Professor Andrew Rambaut University of Edinburgh UK
Combining whole genome sequencing and network models to understand the epidemiology of bovine TB in the UK
Dr Roman Biek, University of Glasgow, UK
Quantifying transmission dynamics of pathogens infecting multiple host species can pose significant research challenges, especially when the sampling process is biased towards certain types of host. This is exemplified by Mycobacterium bovis, the bacterium causing bovine TB (bTB) in cattle. In the UK, badgers are considered an important wildlife reservoir for bTB, which is thought to prevent the successful eradication of the disease from cattle. However, despite considerable research effort, the epidemiological role badgers play in maintaining and spreading bTB to cattle is still poorly understood. Here, we show how whole genome sequencing (WGS) technology can be combined with high-resolution data on contact networks of cattle to shed new light onto this problem. Focussing on a small cluster of infected cattle and badger samples from Northern Ireland, we provide the first direct genetic evidence of M bovis persistence on farms over multiple outbreaks with a continued, ongoing interaction with local badgers. In addition to providing novel insights into bTB epidemiology, even at extremely local scales, our study suggests that WGS based on more extensive sampling will allow quantification of the extent and direction of M bovis transmission between cattle and badgers, especially in situations where detailed demographic and contact data for cattle are also available.

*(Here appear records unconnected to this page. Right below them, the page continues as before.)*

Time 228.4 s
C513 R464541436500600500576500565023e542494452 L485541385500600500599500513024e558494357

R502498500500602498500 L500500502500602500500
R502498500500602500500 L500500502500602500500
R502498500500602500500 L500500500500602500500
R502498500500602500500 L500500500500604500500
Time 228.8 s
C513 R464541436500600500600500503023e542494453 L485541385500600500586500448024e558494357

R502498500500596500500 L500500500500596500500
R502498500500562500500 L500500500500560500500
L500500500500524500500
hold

Incorporating geographic information systems data into phylogenetic analysis
Dr Rebecca Gray, University of Oxford, UK
Geographic information systems data (GIS) has been a valuable tool to correlate the spread of infectious diseases with environmental variables. Independently, molecular epidemiology relies upon pathogen genetic mutations that segregate in space and time, which are used in increasingly sophisticated evolutionary models to infer migration paths, rates, and population demography. Clearly a comprehensive approach that incorporates both GIS and evolutionary analyses would allow for rigorous hypothesis testing and greater understanding of the forces governing disease movements. I willdiscuss the advantages of using GIS in molecular epidemiological studies aswell as some of the current computational and theoretical challenges. I will present some recent work on West Nile Virus and rabies virus in which we have used information gained from the phylogeny on migration patterns within thecontext of GIS.

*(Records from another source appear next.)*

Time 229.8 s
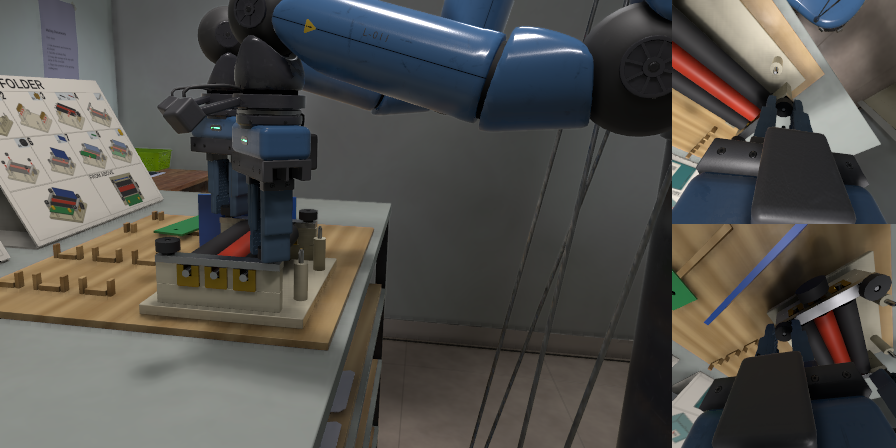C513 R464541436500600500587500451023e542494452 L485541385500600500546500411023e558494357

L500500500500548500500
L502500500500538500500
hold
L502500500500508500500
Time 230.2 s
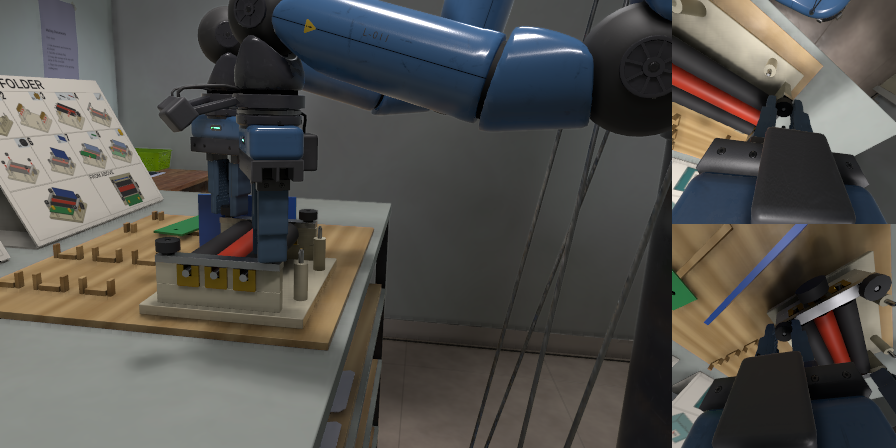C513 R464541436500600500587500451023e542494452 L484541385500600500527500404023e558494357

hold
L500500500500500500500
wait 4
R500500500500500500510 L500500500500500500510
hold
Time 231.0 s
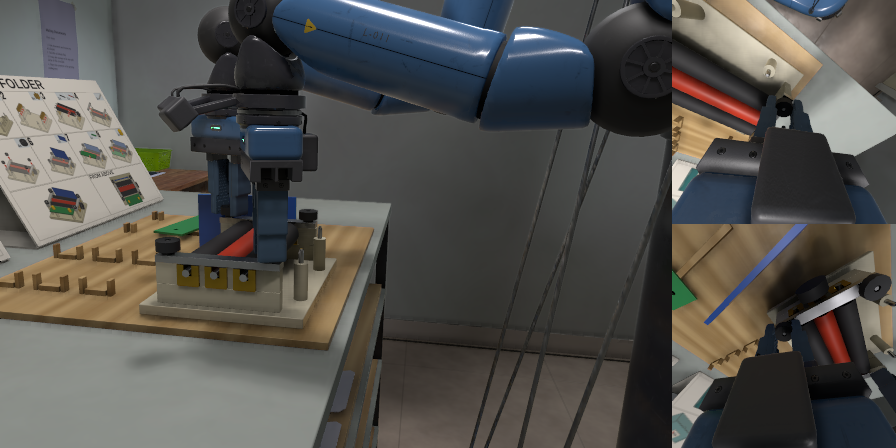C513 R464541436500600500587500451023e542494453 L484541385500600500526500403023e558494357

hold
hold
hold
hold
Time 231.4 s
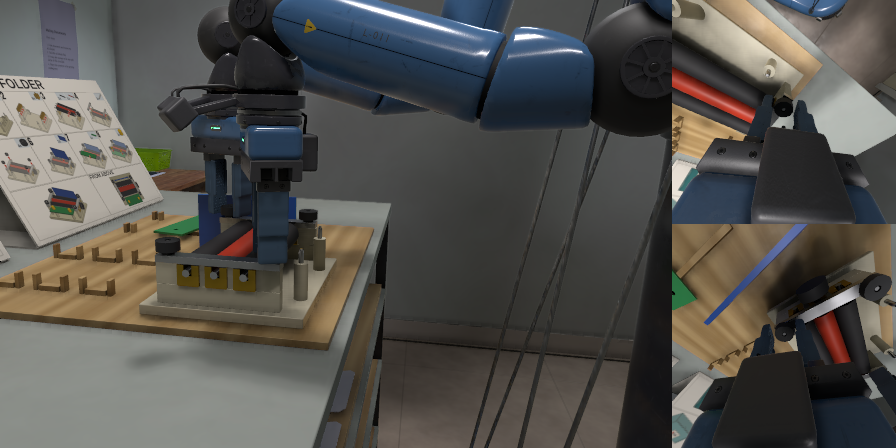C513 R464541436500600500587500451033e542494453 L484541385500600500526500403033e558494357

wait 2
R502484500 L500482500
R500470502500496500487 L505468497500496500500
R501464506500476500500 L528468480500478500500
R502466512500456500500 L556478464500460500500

Antigenic flux in the influenza virus population
Dr Trevor Bedford, University of Edinburgh, UK
Owing to rapid mutation, the evolution of the influenza virus occurs on a human timescale; rather than being forced to infer past evolutionary events, we can observe them in near real-time. While individuals develop long-lasting immunity to particular influenza strains after infection, antigenic mutations to the influenza virus genome result in proteins that are recognized to a lesser degree by the human immune system, leaving individuals susceptible to future infection. Mutations are only transiently advantageous; the virus population must keep evolving antigenically to stay ahead of developing human immunity. This talk focuses the process of antigenic innovation and the spread of novel strains through the human population. In this case, we have serological data from the hemagglutination inhibition (HI) assay comparing the level of cross-reactivity between different strains of influenza, as well as sequence data across strains. Here, we use a probabilistic framework called Bayesian multidimensional scaling (BMDS) to find a single consistent representation of antigenic distances between viruses by placing strains on a two-dimensional map. We integrate sequence evolution by treating BMDS location as a continuous diffusion across the phylogenetic tree. In this context, we examine the process of antigenic drift and investigate historical choices in vaccine strain by the World Health Organization.

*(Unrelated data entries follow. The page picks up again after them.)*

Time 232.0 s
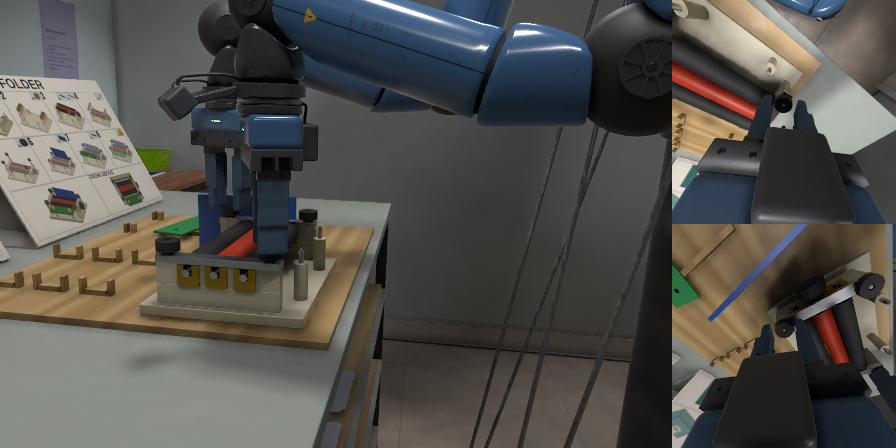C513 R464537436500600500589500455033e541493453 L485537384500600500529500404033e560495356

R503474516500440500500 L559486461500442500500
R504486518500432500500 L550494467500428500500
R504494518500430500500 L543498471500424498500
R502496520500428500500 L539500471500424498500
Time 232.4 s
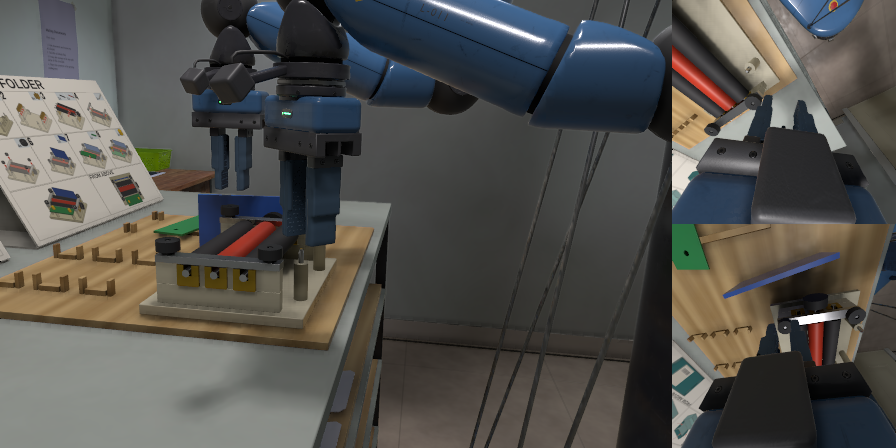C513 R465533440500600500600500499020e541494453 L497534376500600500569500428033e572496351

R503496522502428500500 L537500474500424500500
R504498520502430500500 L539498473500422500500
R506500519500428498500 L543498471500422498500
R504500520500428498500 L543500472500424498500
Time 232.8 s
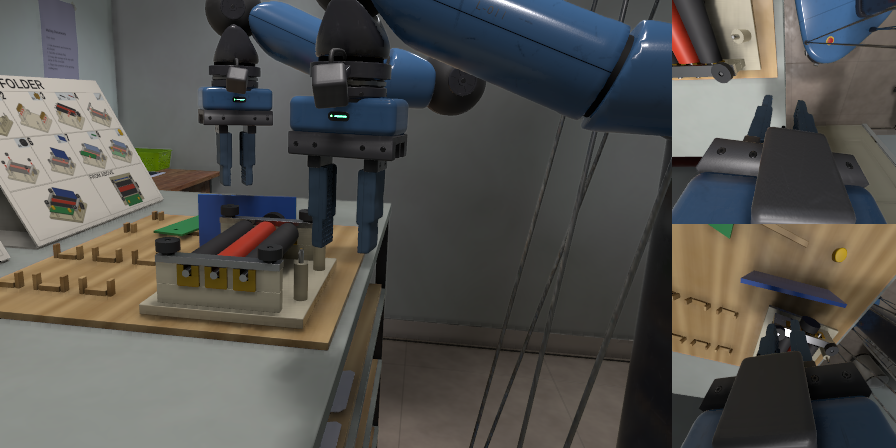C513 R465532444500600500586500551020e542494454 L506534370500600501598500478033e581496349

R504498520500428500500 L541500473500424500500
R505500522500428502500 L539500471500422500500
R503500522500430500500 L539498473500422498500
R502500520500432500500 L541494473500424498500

Multiscale evolutionary dynamics of HIV
Dr Katrina Lythgoe, Imperial College London, UK
Through the use of next-generation sequencing, evidence is growing that ancestral HIV-1 genotypes (i.e. the viral genotypes observed during early infection) are, at least sometimes, preferentially transmitted over the majority virus circulating in a donor at the time of transmission. This ancestral virus probably persists at a low frequency within hosts due to the cycling of virus through very long-lived memory CD4+ T-Cells, a process that we call ‘store and retrieve’. We show how incorporating the store and retrieve process into our models can help explain two puzzling phenomena: (1) the fact that HIV-1 appears to evolve much faster within individuals than it does at the epidemic level and (2) the low levels of resistance found in developed countries despite the widespread use of antiretroviral drugs. The preferential transmission of ancestral virus needs to be properly integrated into evolutionary models if we are to accurately predict the evolution of immune escape, drug resistance and virulence in HIV-1 at the population level. Moreover, early infection viruses should be the major target for vaccine design, since these are the viral strains primarily involved in transmission.